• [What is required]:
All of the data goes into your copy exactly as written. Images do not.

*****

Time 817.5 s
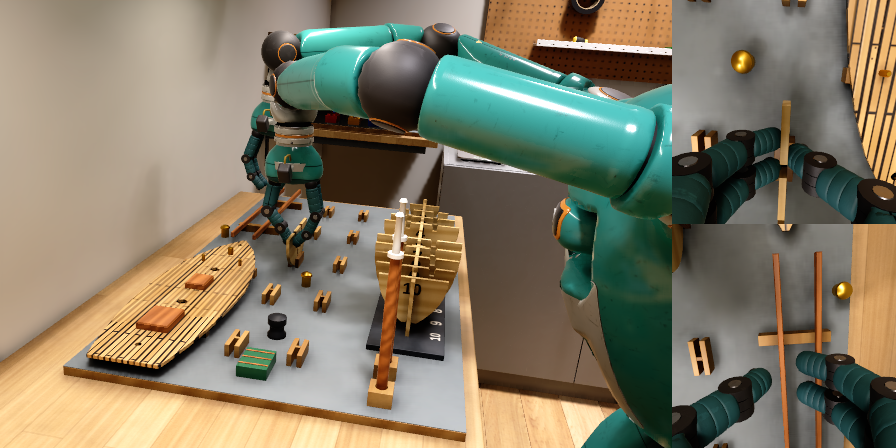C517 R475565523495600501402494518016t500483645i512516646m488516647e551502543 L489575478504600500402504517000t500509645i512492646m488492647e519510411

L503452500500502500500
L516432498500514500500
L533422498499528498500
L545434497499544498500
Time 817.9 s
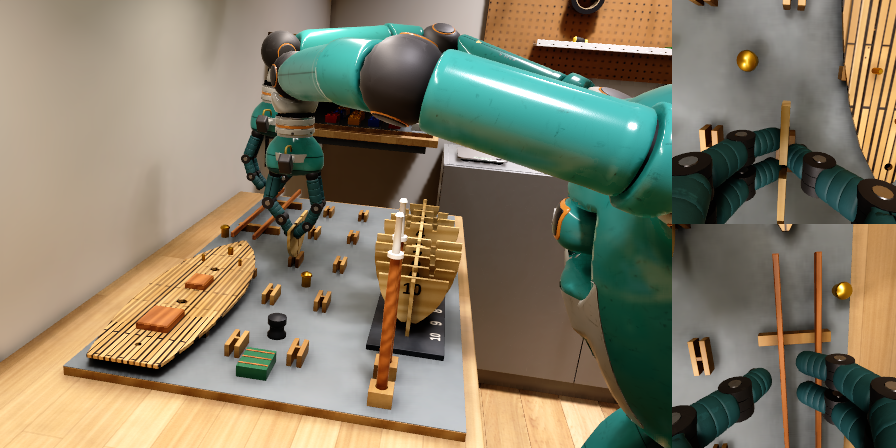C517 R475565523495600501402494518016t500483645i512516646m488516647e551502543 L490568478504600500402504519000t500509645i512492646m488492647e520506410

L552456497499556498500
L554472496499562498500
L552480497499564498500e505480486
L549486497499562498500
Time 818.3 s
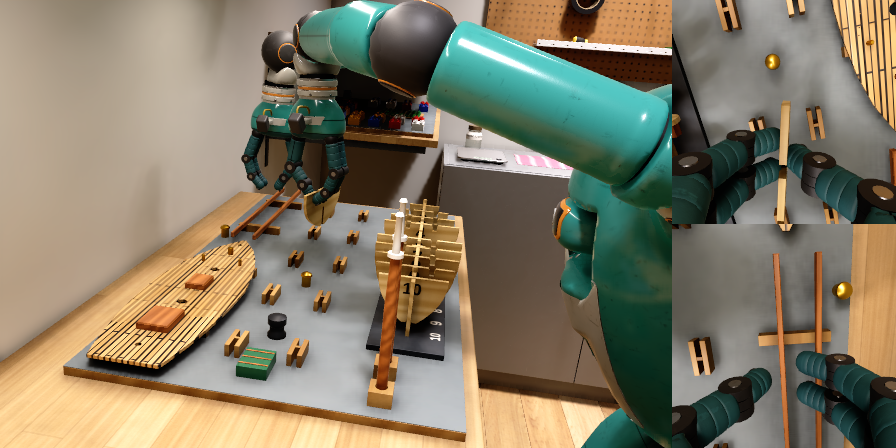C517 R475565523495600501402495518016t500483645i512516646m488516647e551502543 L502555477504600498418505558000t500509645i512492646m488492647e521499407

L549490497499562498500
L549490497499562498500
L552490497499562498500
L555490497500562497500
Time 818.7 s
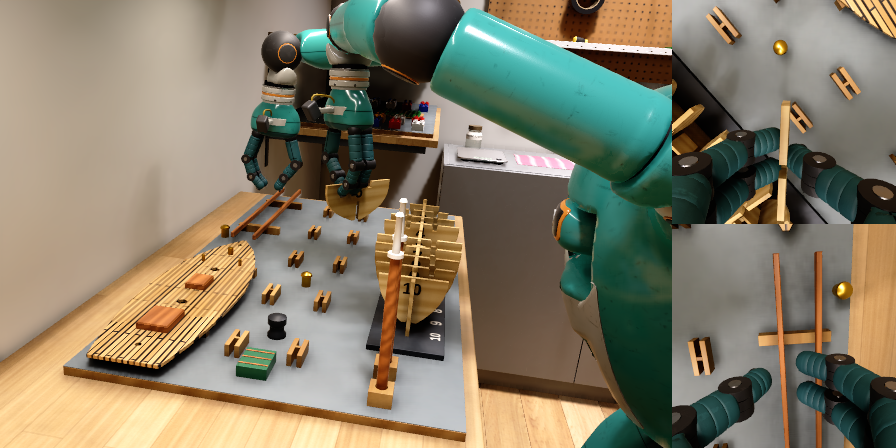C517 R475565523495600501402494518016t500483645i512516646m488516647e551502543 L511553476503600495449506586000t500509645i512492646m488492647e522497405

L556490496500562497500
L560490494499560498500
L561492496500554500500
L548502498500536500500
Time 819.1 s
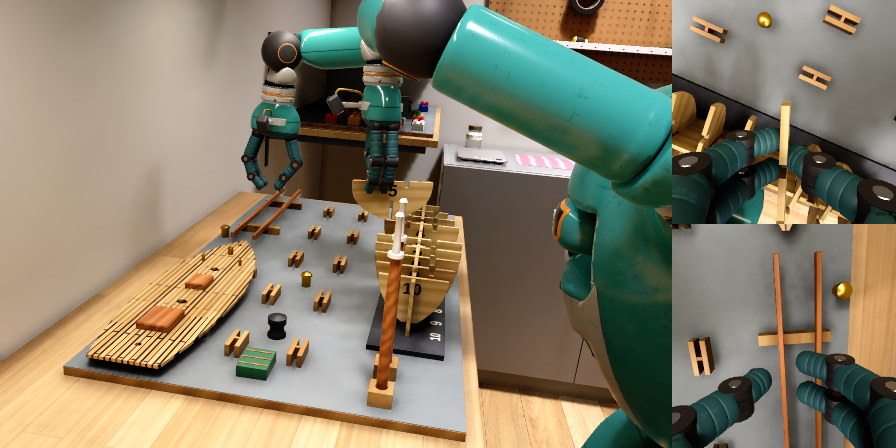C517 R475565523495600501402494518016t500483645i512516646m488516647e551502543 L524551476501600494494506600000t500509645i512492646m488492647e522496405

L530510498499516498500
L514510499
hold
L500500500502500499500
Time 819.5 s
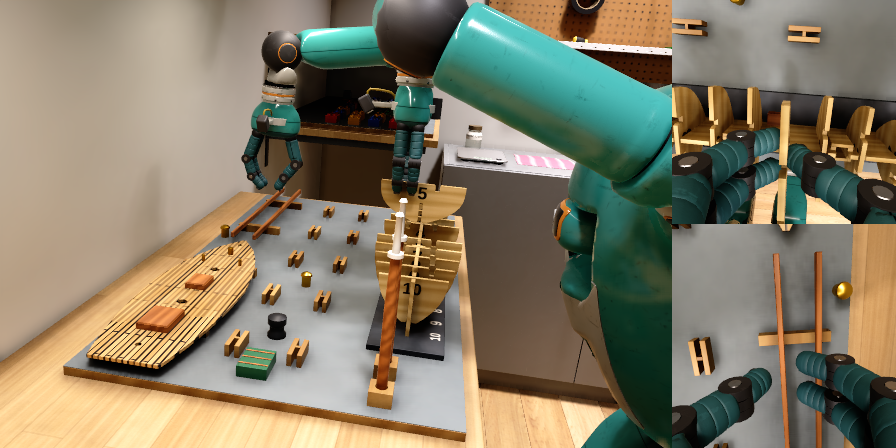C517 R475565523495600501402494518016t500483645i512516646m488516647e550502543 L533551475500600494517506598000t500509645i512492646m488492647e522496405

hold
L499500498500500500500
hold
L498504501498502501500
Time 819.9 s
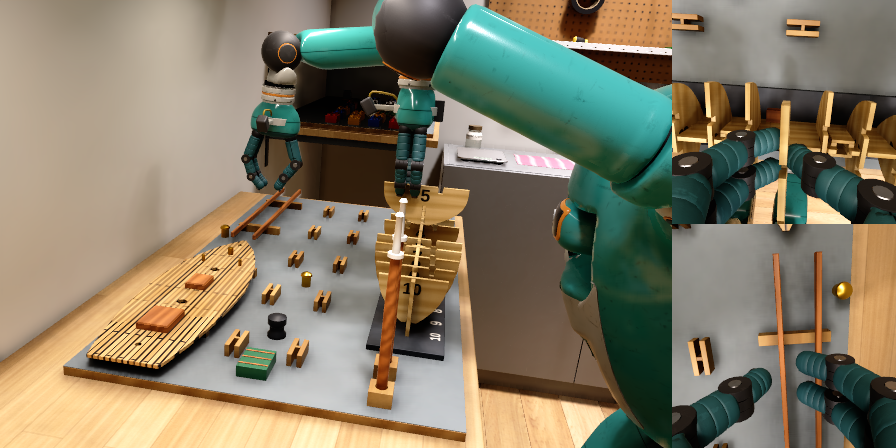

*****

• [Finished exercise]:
Time 817.5 s
C517 R475565523495600501402494518016t500483645i512516646m488516647e551502543 L489575478504600500402504517000t500509645i512492646m488492647e519510411

L503452500500502500500
L516432498500514500500
L533422498499528498500
L545434497499544498500
Time 817.9 s
C517 R475565523495600501402494518016t500483645i512516646m488516647e551502543 L490568478504600500402504519000t500509645i512492646m488492647e520506410

L552456497499556498500
L554472496499562498500
L552480497499564498500e505480486
L549486497499562498500
Time 818.3 s
C517 R475565523495600501402495518016t500483645i512516646m488516647e551502543 L502555477504600498418505558000t500509645i512492646m488492647e521499407

L549490497499562498500
L549490497499562498500
L552490497499562498500
L555490497500562497500
Time 818.7 s
C517 R475565523495600501402494518016t500483645i512516646m488516647e551502543 L511553476503600495449506586000t500509645i512492646m488492647e522497405

L556490496500562497500
L560490494499560498500
L561492496500554500500
L548502498500536500500
Time 819.1 s
C517 R475565523495600501402494518016t500483645i512516646m488516647e551502543 L524551476501600494494506600000t500509645i512492646m488492647e522496405

L530510498499516498500
L514510499
hold
L500500500502500499500
Time 819.5 s
C517 R475565523495600501402494518016t500483645i512516646m488516647e550502543 L533551475500600494517506598000t500509645i512492646m488492647e522496405

hold
L499500498500500500500
hold
L498504501498502501500
Time 819.9 s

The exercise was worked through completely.